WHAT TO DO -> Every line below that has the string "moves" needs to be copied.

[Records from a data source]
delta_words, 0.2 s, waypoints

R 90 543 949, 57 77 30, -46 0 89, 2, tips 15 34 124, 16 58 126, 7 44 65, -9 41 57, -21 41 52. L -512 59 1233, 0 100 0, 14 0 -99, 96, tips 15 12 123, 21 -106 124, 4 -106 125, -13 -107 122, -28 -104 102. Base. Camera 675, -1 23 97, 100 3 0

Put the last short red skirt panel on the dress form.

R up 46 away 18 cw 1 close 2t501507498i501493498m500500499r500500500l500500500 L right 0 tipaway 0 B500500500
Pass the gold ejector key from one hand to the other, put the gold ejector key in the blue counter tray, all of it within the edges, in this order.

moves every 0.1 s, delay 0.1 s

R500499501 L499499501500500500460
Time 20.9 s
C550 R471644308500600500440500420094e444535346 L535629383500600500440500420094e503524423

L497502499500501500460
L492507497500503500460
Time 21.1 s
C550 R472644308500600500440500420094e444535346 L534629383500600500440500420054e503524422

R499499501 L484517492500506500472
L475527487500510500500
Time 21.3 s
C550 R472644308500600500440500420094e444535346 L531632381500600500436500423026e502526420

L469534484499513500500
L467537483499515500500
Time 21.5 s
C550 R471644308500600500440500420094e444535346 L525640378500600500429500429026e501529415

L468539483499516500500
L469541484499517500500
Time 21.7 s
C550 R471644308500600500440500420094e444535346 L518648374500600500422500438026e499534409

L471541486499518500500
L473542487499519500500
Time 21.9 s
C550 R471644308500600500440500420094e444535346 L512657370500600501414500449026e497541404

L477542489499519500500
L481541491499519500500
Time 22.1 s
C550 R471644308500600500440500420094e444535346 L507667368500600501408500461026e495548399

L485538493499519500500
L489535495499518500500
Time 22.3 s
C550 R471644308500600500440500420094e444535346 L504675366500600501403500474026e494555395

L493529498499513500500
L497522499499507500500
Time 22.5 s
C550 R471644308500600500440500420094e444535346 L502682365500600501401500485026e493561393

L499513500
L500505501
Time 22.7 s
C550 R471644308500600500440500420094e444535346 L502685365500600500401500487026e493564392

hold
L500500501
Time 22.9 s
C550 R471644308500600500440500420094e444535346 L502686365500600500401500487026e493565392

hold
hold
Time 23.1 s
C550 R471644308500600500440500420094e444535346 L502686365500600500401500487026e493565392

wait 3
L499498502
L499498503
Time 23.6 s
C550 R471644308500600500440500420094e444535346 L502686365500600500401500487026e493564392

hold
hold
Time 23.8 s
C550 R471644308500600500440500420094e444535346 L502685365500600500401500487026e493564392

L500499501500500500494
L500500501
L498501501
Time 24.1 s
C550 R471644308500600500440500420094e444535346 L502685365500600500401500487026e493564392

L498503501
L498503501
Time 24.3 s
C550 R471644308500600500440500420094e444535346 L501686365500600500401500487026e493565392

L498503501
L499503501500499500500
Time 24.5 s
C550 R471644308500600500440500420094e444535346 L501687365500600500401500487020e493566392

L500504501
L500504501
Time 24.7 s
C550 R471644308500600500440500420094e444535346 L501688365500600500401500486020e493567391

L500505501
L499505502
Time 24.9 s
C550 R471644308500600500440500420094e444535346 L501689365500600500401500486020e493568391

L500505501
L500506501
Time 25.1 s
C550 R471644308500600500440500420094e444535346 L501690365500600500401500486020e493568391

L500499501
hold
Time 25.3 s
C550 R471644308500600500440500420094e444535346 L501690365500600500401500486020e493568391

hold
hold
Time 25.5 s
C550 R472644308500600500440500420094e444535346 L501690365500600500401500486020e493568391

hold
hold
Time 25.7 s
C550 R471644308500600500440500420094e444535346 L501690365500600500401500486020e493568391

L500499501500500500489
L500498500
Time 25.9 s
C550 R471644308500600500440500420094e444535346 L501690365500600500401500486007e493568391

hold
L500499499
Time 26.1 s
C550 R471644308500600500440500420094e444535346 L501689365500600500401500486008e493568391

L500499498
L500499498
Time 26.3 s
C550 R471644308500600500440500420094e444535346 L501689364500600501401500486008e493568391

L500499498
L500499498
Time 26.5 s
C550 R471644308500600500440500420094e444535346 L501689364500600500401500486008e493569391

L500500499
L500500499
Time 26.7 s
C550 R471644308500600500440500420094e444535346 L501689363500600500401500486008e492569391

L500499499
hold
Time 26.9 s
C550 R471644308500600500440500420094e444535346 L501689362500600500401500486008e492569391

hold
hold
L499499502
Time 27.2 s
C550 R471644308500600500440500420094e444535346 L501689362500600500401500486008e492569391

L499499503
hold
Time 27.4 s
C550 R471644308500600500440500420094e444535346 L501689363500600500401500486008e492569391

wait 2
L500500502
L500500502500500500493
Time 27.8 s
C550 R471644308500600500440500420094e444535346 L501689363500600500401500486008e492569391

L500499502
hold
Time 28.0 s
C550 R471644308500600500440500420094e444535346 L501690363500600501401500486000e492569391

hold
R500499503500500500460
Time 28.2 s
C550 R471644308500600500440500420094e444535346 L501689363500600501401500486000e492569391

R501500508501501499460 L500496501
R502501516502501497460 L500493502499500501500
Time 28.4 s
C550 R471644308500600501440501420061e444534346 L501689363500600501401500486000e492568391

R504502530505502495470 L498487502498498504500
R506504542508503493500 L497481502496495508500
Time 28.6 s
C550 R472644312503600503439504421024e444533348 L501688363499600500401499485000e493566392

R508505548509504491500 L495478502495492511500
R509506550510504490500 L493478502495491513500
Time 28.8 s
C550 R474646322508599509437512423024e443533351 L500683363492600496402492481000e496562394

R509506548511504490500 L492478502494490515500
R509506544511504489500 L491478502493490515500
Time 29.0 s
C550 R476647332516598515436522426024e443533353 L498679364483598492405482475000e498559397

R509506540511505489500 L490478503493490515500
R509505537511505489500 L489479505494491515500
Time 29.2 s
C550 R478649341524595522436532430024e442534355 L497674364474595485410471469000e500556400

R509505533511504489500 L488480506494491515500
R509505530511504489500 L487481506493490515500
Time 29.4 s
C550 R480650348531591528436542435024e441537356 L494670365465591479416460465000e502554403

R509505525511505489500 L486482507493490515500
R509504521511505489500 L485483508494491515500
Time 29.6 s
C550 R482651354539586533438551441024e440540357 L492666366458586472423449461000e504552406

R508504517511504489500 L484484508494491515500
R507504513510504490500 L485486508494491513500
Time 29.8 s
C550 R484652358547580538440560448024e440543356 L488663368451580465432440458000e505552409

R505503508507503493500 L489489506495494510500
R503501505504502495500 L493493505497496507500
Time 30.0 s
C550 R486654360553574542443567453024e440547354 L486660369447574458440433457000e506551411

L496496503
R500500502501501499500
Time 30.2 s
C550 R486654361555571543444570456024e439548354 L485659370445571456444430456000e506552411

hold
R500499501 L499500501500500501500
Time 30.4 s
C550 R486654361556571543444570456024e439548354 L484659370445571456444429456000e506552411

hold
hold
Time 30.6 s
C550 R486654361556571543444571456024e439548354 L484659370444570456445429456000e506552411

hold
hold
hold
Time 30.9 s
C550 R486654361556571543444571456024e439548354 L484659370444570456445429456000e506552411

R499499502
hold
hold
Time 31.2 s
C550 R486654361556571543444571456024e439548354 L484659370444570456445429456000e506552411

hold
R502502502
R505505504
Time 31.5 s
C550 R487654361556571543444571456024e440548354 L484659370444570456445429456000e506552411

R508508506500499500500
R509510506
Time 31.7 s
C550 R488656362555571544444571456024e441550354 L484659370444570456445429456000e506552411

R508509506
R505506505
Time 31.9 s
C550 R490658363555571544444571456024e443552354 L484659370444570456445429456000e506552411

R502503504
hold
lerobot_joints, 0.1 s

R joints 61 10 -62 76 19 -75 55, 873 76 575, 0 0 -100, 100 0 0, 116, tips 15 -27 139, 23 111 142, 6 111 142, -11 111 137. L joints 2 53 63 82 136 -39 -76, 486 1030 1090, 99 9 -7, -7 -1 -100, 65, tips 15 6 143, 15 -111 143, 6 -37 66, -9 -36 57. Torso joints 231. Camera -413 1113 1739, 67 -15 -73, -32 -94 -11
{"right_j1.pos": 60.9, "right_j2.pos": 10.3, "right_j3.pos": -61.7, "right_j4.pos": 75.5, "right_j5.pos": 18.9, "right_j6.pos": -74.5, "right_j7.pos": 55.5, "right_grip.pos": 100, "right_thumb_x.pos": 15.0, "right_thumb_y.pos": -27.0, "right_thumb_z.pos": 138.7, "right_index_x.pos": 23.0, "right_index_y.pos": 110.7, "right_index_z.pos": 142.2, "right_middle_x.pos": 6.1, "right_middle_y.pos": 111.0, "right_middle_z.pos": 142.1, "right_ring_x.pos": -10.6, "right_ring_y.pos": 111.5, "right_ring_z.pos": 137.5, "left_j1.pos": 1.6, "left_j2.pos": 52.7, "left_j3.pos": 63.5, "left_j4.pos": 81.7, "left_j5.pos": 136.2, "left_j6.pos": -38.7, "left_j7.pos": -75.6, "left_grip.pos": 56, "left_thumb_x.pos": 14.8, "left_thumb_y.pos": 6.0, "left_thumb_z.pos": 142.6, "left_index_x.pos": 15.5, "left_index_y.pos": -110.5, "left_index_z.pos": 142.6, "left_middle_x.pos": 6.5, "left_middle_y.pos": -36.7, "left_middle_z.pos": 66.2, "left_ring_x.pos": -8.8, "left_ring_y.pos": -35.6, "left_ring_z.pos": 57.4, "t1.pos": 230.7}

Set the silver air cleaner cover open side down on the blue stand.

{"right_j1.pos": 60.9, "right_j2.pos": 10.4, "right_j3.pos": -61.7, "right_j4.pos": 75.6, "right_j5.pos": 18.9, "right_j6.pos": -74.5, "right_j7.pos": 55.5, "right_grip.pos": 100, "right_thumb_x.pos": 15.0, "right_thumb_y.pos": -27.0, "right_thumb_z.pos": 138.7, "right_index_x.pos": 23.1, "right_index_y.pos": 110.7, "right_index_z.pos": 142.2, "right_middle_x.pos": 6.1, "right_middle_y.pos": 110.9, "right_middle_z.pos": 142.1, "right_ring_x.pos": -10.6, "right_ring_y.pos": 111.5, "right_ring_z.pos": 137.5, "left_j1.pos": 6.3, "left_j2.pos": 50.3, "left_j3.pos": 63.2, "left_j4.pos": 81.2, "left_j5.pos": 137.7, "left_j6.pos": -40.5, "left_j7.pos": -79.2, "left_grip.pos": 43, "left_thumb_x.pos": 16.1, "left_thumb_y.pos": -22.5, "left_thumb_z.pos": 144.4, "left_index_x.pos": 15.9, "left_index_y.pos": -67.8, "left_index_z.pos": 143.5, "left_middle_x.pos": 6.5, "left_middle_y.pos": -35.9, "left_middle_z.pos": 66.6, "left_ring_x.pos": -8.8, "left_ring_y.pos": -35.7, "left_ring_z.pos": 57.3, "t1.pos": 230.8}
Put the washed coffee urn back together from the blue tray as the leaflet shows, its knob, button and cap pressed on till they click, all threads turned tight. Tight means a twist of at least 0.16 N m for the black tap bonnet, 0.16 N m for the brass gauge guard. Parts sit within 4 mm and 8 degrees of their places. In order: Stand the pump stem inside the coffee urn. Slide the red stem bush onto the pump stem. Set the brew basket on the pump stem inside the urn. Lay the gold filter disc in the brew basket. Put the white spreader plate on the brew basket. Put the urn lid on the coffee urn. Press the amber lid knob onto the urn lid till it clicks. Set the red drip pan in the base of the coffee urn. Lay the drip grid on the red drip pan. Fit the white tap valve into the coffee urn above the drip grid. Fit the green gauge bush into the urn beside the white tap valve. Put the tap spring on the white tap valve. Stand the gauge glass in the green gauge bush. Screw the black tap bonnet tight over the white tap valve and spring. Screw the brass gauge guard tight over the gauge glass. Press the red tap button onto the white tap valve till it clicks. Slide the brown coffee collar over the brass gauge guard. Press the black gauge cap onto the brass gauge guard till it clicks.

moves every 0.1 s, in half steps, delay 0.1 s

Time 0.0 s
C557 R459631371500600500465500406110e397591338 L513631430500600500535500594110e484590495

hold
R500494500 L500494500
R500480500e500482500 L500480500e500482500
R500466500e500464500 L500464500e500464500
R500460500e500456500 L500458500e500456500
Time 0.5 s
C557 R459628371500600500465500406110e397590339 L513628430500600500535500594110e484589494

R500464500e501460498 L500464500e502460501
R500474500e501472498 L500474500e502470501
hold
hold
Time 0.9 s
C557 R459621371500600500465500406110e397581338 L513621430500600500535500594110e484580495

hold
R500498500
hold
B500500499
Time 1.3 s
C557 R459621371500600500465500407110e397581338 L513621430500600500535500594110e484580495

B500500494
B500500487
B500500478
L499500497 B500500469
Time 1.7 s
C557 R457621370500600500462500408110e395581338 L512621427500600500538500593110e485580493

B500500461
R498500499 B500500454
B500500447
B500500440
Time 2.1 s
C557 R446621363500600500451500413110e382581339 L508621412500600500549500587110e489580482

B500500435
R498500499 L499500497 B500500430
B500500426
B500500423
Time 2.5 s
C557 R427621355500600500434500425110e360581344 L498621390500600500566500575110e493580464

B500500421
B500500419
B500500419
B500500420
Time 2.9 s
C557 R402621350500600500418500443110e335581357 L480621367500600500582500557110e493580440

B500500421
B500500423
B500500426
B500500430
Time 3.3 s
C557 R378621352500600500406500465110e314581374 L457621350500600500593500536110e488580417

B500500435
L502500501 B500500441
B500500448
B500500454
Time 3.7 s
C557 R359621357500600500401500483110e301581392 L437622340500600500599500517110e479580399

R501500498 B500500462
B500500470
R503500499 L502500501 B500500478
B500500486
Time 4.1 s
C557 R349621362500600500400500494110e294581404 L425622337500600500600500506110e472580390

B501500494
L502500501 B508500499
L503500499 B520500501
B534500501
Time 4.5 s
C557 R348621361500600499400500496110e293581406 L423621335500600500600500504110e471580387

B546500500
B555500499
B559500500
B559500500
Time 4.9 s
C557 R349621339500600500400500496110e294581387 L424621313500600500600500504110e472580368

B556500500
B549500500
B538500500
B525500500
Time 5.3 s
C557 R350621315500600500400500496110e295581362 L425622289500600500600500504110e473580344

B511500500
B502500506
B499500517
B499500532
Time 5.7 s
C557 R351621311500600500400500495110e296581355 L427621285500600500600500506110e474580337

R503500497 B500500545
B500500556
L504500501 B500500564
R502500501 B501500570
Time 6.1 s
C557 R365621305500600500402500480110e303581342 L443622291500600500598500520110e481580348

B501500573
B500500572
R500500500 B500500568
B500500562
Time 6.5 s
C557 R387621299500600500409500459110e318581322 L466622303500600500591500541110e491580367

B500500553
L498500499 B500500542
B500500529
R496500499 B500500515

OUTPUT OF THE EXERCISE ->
moves every 0.1 s, delay 0.1 s
moves every 0.1 s, in half steps, delay 0.1 s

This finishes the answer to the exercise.